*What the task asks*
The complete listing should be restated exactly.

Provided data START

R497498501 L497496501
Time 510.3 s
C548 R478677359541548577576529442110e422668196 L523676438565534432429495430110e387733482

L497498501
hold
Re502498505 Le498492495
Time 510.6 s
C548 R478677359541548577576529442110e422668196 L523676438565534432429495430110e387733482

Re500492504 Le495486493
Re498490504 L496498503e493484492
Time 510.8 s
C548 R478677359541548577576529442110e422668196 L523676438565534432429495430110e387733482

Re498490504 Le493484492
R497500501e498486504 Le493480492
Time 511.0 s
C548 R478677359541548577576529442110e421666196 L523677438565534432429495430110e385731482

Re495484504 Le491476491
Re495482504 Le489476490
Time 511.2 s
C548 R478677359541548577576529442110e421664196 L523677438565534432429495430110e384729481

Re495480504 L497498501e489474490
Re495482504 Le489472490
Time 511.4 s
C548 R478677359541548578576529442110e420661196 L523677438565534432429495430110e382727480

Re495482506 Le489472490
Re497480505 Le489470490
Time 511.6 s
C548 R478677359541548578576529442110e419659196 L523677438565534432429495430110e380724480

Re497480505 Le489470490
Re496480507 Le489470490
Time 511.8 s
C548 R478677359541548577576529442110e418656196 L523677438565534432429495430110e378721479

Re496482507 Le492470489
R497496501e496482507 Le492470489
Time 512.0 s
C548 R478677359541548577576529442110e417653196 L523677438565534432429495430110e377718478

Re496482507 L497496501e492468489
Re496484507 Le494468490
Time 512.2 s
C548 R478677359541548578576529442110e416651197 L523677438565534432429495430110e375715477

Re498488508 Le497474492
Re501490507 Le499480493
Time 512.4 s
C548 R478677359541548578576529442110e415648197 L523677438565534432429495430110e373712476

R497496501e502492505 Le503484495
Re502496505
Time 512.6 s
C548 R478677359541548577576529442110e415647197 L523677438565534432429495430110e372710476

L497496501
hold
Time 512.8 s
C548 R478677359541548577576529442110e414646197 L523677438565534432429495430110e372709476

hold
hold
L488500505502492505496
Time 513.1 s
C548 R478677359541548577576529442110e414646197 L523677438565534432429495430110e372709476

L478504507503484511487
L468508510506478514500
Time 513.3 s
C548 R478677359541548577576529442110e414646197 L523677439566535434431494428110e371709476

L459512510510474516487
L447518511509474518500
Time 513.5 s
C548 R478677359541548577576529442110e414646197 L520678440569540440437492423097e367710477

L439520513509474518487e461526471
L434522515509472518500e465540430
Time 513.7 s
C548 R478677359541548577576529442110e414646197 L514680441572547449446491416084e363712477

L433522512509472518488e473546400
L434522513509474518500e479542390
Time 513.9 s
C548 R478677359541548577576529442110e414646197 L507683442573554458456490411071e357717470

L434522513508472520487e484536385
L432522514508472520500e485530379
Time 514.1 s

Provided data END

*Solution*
R497498501 L497496501
Time 510.3 s
C548 R478677359541548577576529442110e422668196 L523676438565534432429495430110e387733482

L497498501
hold
Re502498505 Le498492495
Time 510.6 s
C548 R478677359541548577576529442110e422668196 L523676438565534432429495430110e387733482

Re500492504 Le495486493
Re498490504 L496498503e493484492
Time 510.8 s
C548 R478677359541548577576529442110e422668196 L523676438565534432429495430110e387733482

Re498490504 Le493484492
R497500501e498486504 Le493480492
Time 511.0 s
C548 R478677359541548577576529442110e421666196 L523677438565534432429495430110e385731482

Re495484504 Le491476491
Re495482504 Le489476490
Time 511.2 s
C548 R478677359541548577576529442110e421664196 L523677438565534432429495430110e384729481

Re495480504 L497498501e489474490
Re495482504 Le489472490
Time 511.4 s
C548 R478677359541548578576529442110e420661196 L523677438565534432429495430110e382727480

Re495482506 Le489472490
Re497480505 Le489470490
Time 511.6 s
C548 R478677359541548578576529442110e419659196 L523677438565534432429495430110e380724480

Re497480505 Le489470490
Re496480507 Le489470490
Time 511.8 s
C548 R478677359541548577576529442110e418656196 L523677438565534432429495430110e378721479

Re496482507 Le492470489
R497496501e496482507 Le492470489
Time 512.0 s
C548 R478677359541548577576529442110e417653196 L523677438565534432429495430110e377718478

Re496482507 L497496501e492468489
Re496484507 Le494468490
Time 512.2 s
C548 R478677359541548578576529442110e416651197 L523677438565534432429495430110e375715477

Re498488508 Le497474492
Re501490507 Le499480493
Time 512.4 s
C548 R478677359541548578576529442110e415648197 L523677438565534432429495430110e373712476

R497496501e502492505 Le503484495
Re502496505
Time 512.6 s
C548 R478677359541548577576529442110e415647197 L523677438565534432429495430110e372710476

L497496501
hold
Time 512.8 s
C548 R478677359541548577576529442110e414646197 L523677438565534432429495430110e372709476

hold
hold
L488500505502492505496
Time 513.1 s
C548 R478677359541548577576529442110e414646197 L523677438565534432429495430110e372709476

L478504507503484511487
L468508510506478514500
Time 513.3 s
C548 R478677359541548577576529442110e414646197 L523677439566535434431494428110e371709476

L459512510510474516487
L447518511509474518500
Time 513.5 s
C548 R478677359541548577576529442110e414646197 L520678440569540440437492423097e367710477

L439520513509474518487e461526471
L434522515509472518500e465540430
Time 513.7 s
C548 R478677359541548577576529442110e414646197 L514680441572547449446491416084e363712477

L433522512509472518488e473546400
L434522513509474518500e479542390
Time 513.9 s
C548 R478677359541548577576529442110e414646197 L507683442573554458456490411071e357717470

L434522513508472520487e484536385
L432522514508472520500e485530379
Time 514.1 s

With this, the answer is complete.